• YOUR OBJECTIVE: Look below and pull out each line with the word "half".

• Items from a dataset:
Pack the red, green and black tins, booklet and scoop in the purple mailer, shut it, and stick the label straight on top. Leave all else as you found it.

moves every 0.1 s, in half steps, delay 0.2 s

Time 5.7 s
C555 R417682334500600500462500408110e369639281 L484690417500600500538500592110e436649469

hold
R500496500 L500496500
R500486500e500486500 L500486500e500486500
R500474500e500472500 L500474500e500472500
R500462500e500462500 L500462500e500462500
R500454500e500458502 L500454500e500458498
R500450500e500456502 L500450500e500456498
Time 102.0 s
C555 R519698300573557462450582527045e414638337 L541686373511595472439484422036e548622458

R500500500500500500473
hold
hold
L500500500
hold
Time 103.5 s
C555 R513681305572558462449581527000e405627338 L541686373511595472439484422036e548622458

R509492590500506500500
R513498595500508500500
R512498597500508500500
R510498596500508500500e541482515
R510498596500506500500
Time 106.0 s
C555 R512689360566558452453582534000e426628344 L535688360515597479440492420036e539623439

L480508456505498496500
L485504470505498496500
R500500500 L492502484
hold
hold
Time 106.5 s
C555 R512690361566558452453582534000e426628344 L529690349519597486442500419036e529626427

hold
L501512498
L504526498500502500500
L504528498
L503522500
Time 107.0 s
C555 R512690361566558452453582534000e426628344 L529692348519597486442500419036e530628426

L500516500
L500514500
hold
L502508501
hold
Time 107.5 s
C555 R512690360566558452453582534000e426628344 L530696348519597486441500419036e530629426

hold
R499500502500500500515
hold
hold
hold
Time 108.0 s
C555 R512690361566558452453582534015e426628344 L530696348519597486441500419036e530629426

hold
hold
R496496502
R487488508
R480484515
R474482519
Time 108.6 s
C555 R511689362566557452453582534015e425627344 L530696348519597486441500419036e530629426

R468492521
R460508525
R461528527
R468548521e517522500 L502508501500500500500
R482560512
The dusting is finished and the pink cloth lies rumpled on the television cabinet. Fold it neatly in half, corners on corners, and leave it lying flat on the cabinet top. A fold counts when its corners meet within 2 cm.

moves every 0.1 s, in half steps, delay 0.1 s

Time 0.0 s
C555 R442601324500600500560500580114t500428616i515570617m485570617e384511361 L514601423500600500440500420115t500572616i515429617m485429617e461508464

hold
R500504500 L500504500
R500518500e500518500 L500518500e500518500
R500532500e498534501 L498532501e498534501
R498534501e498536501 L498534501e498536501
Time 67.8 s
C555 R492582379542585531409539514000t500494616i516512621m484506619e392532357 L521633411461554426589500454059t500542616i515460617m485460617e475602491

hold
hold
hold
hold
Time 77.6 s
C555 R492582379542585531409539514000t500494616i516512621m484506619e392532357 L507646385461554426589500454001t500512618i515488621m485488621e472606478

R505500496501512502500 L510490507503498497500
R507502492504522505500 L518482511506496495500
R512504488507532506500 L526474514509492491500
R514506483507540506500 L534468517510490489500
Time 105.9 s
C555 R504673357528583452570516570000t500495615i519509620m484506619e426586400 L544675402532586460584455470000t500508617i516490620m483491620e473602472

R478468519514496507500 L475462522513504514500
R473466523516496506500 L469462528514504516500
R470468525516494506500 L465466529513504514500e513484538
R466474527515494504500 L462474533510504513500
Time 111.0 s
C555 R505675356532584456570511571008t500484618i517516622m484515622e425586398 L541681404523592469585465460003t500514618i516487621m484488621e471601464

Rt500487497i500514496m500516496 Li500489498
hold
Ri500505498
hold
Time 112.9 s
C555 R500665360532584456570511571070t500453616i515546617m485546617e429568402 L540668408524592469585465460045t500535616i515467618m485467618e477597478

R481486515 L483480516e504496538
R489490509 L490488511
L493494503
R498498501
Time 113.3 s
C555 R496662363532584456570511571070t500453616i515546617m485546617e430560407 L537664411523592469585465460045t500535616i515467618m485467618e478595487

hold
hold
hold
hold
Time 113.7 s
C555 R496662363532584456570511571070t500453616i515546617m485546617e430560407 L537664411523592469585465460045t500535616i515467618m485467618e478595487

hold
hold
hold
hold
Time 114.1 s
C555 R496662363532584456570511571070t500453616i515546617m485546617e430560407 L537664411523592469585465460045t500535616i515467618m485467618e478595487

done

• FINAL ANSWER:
moves every 0.1 s, in half steps, delay 0.2 s
The dusting is finished and the pink cloth lies rumpled on the television cabinet. Fold it neatly in half, corners on corners, and leave it lying flat on the cabinet top. A fold counts when its corners meet within 2 cm.
moves every 0.1 s, in half steps, delay 0.1 s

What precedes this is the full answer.